In the court of public opinion, prosecuting the case against Mr Trump as a threat to democracy has always made more sense as a way for Mr Biden to excite core supporters than to appeal to a broad majority. Polls have consistently shown that Americans are more worried about matters such as the economy and immigration—matters the Republicans emphasised at their convention—than abstract threats to democracy. When voters are pressed about democracy, their views do not necessarily favour the president. A poll in six swing states by the Washington Post, published in June, found that 44% of voters thought Mr Trump would do a better job of handling “threats to democracy in the US”. Just 33% felt that way about Mr Biden. That may have had less to do with any analysis of each man’s values than with Mr Trump’s own core argument, that he is strong and Mr Biden is weak. Regardless, it suggested Mr Biden was not persuading enough people that Mr Trump threatened democracy.

And yet though Mr Biden can point to real policy achievements he continues to reprise his pitch of the last campaign, that he is out to save “the soul of the nation”. When Mr Trump announced Senator J.D. Vance as his running-mate, Mr Biden’s campaign attacked him by saying first that he “will do what Mike Pence wouldn’t on January 6th,” before describing his opposition to abortion rights. Since, unlike Mr Trump, Mr Biden has yet to present a detailed domestic agenda for a second term, voters may be wondering if all the talk of democracy is a distraction.

The president is in a bind. Whereas Mr Trump’s victories in the primaries and the attempt on his life unified Republicans, Mr Biden is waging an intraparty struggle to cling to his own nomination. He has been shoring up support on the left, which argues against boasting about his recent success in blocking illegal immigration and instead falling back on warnings about Mr Trump. It is surely no coincidence that, according to the Washington Post, Mr Biden chose to reveal to the Congressional Progressive Caucus on July 13th that he plans to propose an overhaul of the Supreme Court, possibly including a constitutional amendment to eliminate the presidential immunity created by United States v Trump.

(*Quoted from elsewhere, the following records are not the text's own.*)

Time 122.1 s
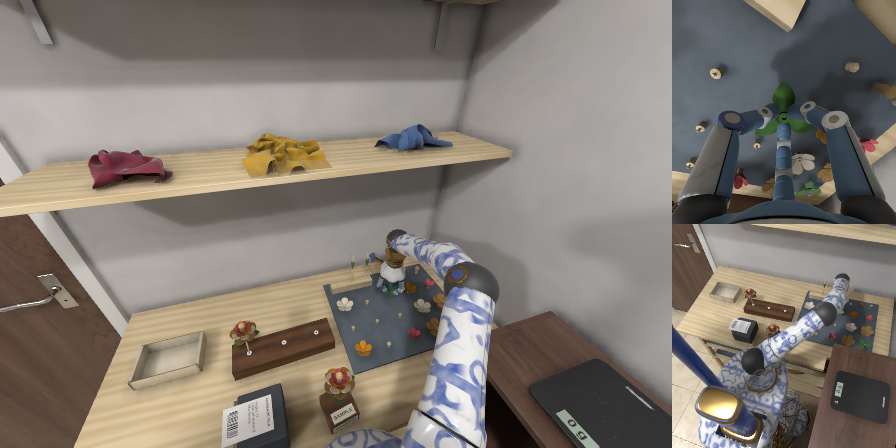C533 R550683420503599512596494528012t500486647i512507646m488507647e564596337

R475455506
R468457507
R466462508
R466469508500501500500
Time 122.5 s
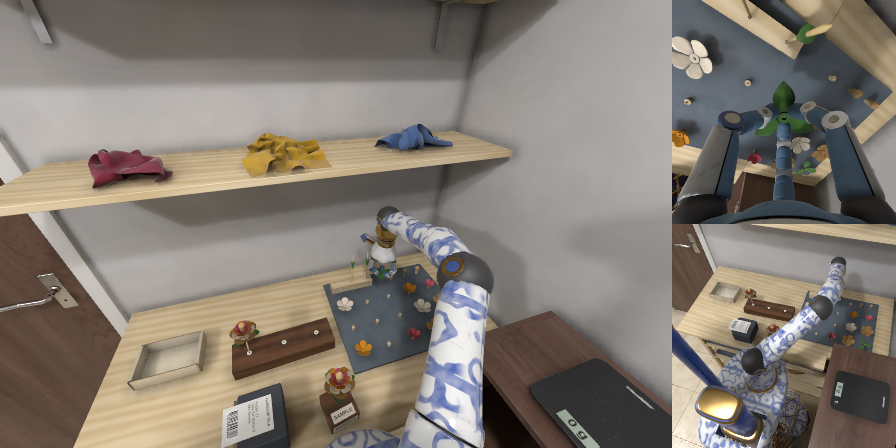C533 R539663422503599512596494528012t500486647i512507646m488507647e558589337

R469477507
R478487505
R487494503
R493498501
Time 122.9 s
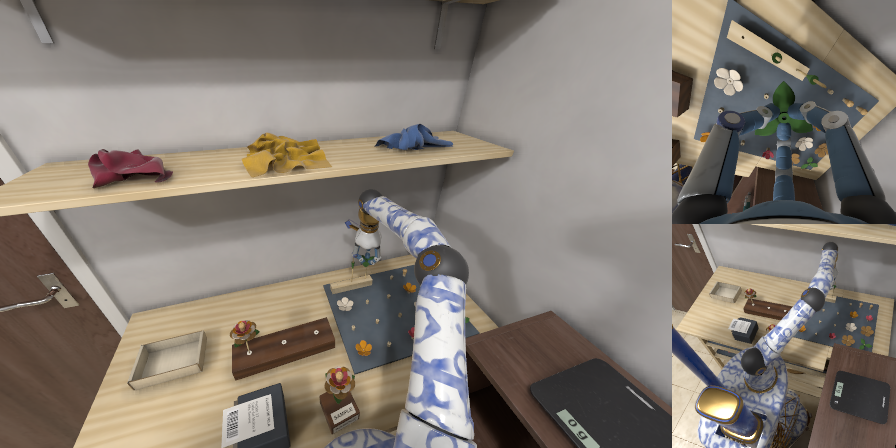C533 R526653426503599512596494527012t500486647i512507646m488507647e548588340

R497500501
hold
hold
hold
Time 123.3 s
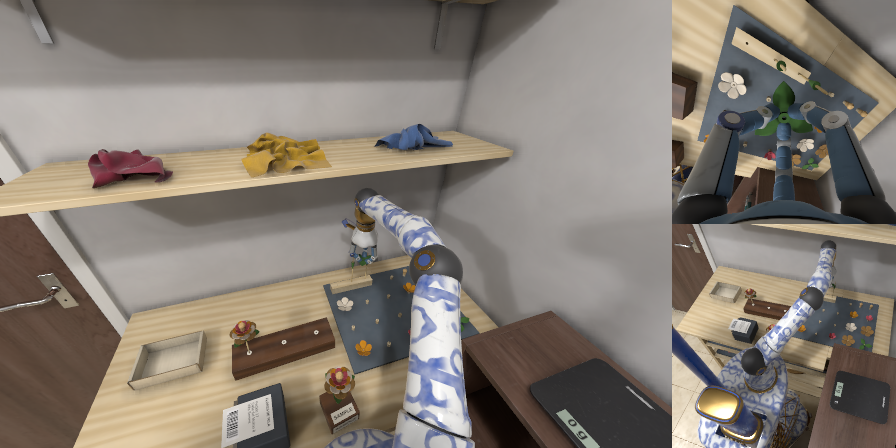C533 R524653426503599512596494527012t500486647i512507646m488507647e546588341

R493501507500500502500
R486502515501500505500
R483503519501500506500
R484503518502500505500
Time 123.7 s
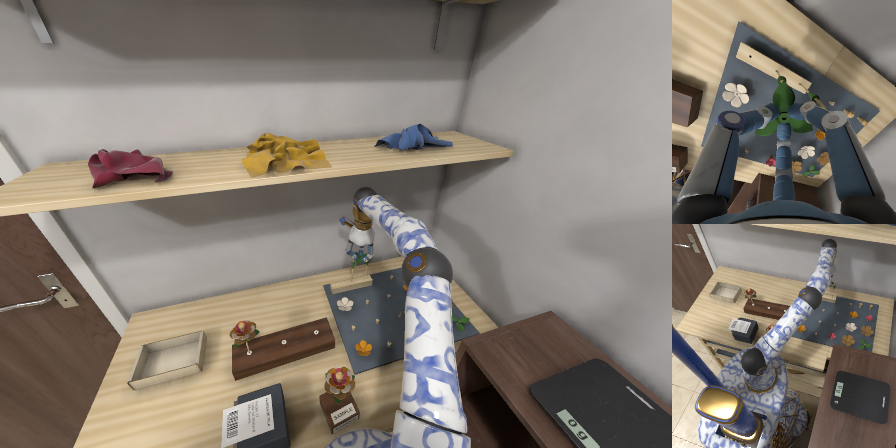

The idea, which would face long odds of passage, gives the measure of how deep a hole Mr Biden believes the prosecutions of Mr Trump have accidentally placed the country in. In a potent dissent against the court’s ruling, Justice Sonia Sotomayor reeled off crimes she feared presidents could now commit with impunity, from ordering assassinations to organising coups. But in writing for the majority, Chief Justice John Roberts conjured up a different fear, not of presidents but for them, of “the more likely prospect of an executive branch that cannibalises itself, with each successive president free to prosecute his predecessors”.

Faction or fiction?

Chief Justice Roberts worried not about lawbreaking but about vindictive prosecution. “Such types of prosecutions of ex-presidents could quickly become routine,” he warned. “The enfeebling of the presidency and our government that would result from such a cycle of factional strife is exactly what the framers intended to avoid.” He had a point: cycles of factional strife are the dizzying output of this polarised era. This decision may have done as much to protect Mr Biden as Mr Trump.

But at what cost? Chief Justice Roberts wrote that fear of prosecution might leave a president “unable to boldly and fearlessly carry out his duties”. Yet for more than 200 years presidents had no reason to assume they were immune. Despite that, as Justice Clarence Thomas wrote in a concurring opinion, “numerous past presidents” took actions “that many would argue constitute crimes”. Equipped with this new shield of immunity, what might a president of low character do? The court has acted to protect presidents from one another. Other Americans may not prove so lucky. Mr Trump may well pose a threat to democracy; prosecuting him, it turns out, already has.